Metaprogramming is the process of creating metaprograms. Typically, programs read input data, process that data, and output some data. Metaprograms read another program, alter it, and then re-return the modified program. Metalanguage is the language to create metaprograms.
The AI known as Skynet becomes sentient in James Cameron’s blockbuster movie The Terminator and starts a full-scale war against humans. This event, referred to as J-Day, takes place on June 18, 2021, in one of the franchise’s numerous incarnations. The movie accurately depicted how interconnectedness and intelligent systems will grow to be essential to our way of life, even if complete sentience and general intelligence are still theoretical concepts in computer science.
What, though, is sentience?
That is a challenging topic that philosophy has been attempting to answer for hundreds of years. One that science has not even been able to address fully. Most people would agree that any sentience that resembles a human will, at the very least, allow for self-awareness and self-actualization.

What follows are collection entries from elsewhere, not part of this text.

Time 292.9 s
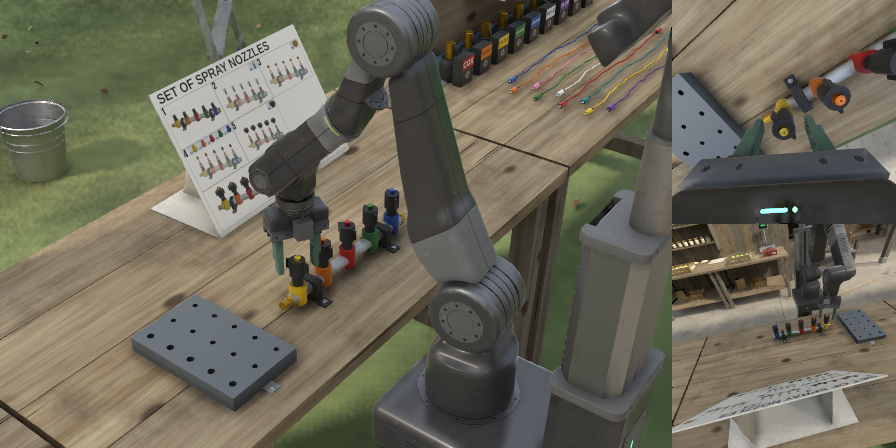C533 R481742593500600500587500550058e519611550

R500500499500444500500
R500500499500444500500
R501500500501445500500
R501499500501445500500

For instance, I can examine how I view the world and consider my prejudices. I can alter my mental patterns and, as a result, my view on life if I work hard enough. A third party, such as an engineer or software developer, must rewrite the code to modify the software. At least, that is how it has been up until now, but self-writing software is not as far off as one may believe.
Metaprogramming: What Is It?
Through the metaprogramming approach, a program may read, analyze, and alter other programs as well as itself by treating them as data.
It is a program that writes other programs, in other words. The idea is not very novel, despite how absurd it may seem. For instance, I could create a script that scans my code and flags every line that needs an indent; I could even configure it to do so automatically.
Metaprogramming has existed at least since the 1970s. So why bring it up now?
As we have previously said, current CPUs and GPUs have seen an enormous increase in processing power and speed over the past two decades, contributing significantly to the exponential rise of artificial intelligence. We already have all the necessary components for a new paradigm in metaprogramming. Consider a repository of open-source software with hundreds of millions of lines of code. Imagine software that collects all that code, uses natural language processing to understand the comments, and then feeds that information to a machine learning algorithm that learns to anticipate the following line of code based on the last lines of code. Add intriguing advancements in inferential algorithms, extensive data, and data collection.
It resembles a chatbot or generative language algorithm that predicts the following step in a logical sequence using information from the past.
There are already programs like this. They go by names like Github Copilot, IntelliCode, SecondMate, Tabnine, and many others. These all promise an AI assistant to create safe code and assist software engineers in solving challenging problems. Some of them are paid, and others are open source. Is this a good thing, though?
What advantages does metaprogramming offer?
Metaprogramming offers several advantages:
Extensible: Since code is handled as data, extending applications is simple. You may add metadata to add code.
Performance: Everything is concatenated into a string and performed rather than having variables in memory and transferring them around. Abstractions are possible by metaprogramming with no performance cost. Pushing calculations from runtime to compile time may be possible with it.
Programmers may tune programs to specific architectures with the aid of metaprograms. Programs with specialized efficiency perform better than those with generic inefficiency.
Less Code: Over time, metaprogramming automates code writing and lowers manual labor. The usage of macros (such as those found in C or C++) speeds up development and encourages code reuse. Recurring code patterns can be abstracted and reused even when functions, generics, or classes cannot do so.
Correctness: We do not want to manually translate code from a high-level language to machine code or bytecode. Manual processes make it simple to add mistakes. Metaprograms assist with such time-consuming yet essential activities.
Reasoning: Metaprograms like flow analyzers and type checkers aid in learning program characteristics, validating behavior, and enhancing performance.
What are some of the difficulties or drawbacks?
There are a lot of unresolved issues in both theories and practices of metaprogramming. Metaprogramming using C++ templates is not appealing. For metaprogramming, Scala has to redesign its implementation completely. MetaOcaml has keyboarding issues. There is no standard nomenclature. There is no mature tooling. For instance, debugging metaprograms is challenging.
Strings from unreliable sources might result in unsafe code when executed as code. Languages, however, could offer some assistance to make it safer. For metaprogramming, for instance, decorators in Python are more secure than strings.
Writing code as strings makes it harder to read and increases the chance of problems. With strings, numerous regular expressions are used. Unexpected results may appear when strings cannot be digested owing to a programming fault. For novices, metaprogramming gets harder.
It will be challenging for someone who doesn’t grasp the language structures to comprehend other people’s metaprograms, such as macros in Lisp.